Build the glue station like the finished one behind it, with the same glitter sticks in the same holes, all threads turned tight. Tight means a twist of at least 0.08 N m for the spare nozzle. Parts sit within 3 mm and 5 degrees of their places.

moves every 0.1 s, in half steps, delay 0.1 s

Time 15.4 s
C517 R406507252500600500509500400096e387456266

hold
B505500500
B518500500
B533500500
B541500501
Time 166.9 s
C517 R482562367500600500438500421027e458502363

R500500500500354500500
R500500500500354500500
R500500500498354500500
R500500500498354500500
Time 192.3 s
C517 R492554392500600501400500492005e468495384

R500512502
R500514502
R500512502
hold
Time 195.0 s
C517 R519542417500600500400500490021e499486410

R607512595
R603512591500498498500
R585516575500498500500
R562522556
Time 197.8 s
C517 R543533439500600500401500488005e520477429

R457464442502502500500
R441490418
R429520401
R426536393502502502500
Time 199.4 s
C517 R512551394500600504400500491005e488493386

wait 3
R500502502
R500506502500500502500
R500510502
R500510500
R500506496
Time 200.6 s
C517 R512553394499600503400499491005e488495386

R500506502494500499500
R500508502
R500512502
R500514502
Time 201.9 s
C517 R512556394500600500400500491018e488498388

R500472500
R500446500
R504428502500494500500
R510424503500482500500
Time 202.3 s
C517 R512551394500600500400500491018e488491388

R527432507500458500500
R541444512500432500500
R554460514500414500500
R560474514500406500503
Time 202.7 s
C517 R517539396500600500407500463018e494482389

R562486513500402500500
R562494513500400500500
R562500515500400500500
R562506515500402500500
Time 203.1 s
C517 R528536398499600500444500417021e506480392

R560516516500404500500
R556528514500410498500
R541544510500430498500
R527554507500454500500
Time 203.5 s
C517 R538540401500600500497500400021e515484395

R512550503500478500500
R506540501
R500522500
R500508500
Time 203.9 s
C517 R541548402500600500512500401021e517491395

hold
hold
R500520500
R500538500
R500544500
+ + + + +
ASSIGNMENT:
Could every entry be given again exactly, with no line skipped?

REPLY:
Build the glue station like the finished one behind it, with the same glitter sticks in the same holes, all threads turned tight. Tight means a twist of at least 0.08 N m for the spare nozzle. Parts sit within 3 mm and 5 degrees of their places.

moves every 0.1 s, in half steps, delay 0.1 s

Time 15.4 s
C517 R406507252500600500509500400096e387456266

hold
B505500500
B518500500
B533500500
B541500501
Time 166.9 s
C517 R482562367500600500438500421027e458502363

R500500500500354500500
R500500500500354500500
R500500500498354500500
R500500500498354500500
Time 192.3 s
C517 R492554392500600501400500492005e468495384

R500512502
R500514502
R500512502
hold
Time 195.0 s
C517 R519542417500600500400500490021e499486410

R607512595
R603512591500498498500
R585516575500498500500
R562522556
Time 197.8 s
C517 R543533439500600500401500488005e520477429

R457464442502502500500
R441490418
R429520401
R426536393502502502500
Time 199.4 s
C517 R512551394500600504400500491005e488493386

wait 3
R500502502
R500506502500500502500
R500510502
R500510500
R500506496
Time 200.6 s
C517 R512553394499600503400499491005e488495386

R500506502494500499500
R500508502
R500512502
R500514502
Time 201.9 s
C517 R512556394500600500400500491018e488498388

R500472500
R500446500
R504428502500494500500
R510424503500482500500
Time 202.3 s
C517 R512551394500600500400500491018e488491388

R527432507500458500500
R541444512500432500500
R554460514500414500500
R560474514500406500503
Time 202.7 s
C517 R517539396500600500407500463018e494482389

R562486513500402500500
R562494513500400500500
R562500515500400500500
R562506515500402500500
Time 203.1 s
C517 R528536398499600500444500417021e506480392

R560516516500404500500
R556528514500410498500
R541544510500430498500
R527554507500454500500
Time 203.5 s
C517 R538540401500600500497500400021e515484395

R512550503500478500500
R506540501
R500522500
R500508500
Time 203.9 s
C517 R541548402500600500512500401021e517491395

hold
hold
R500520500
R500538500
R500544500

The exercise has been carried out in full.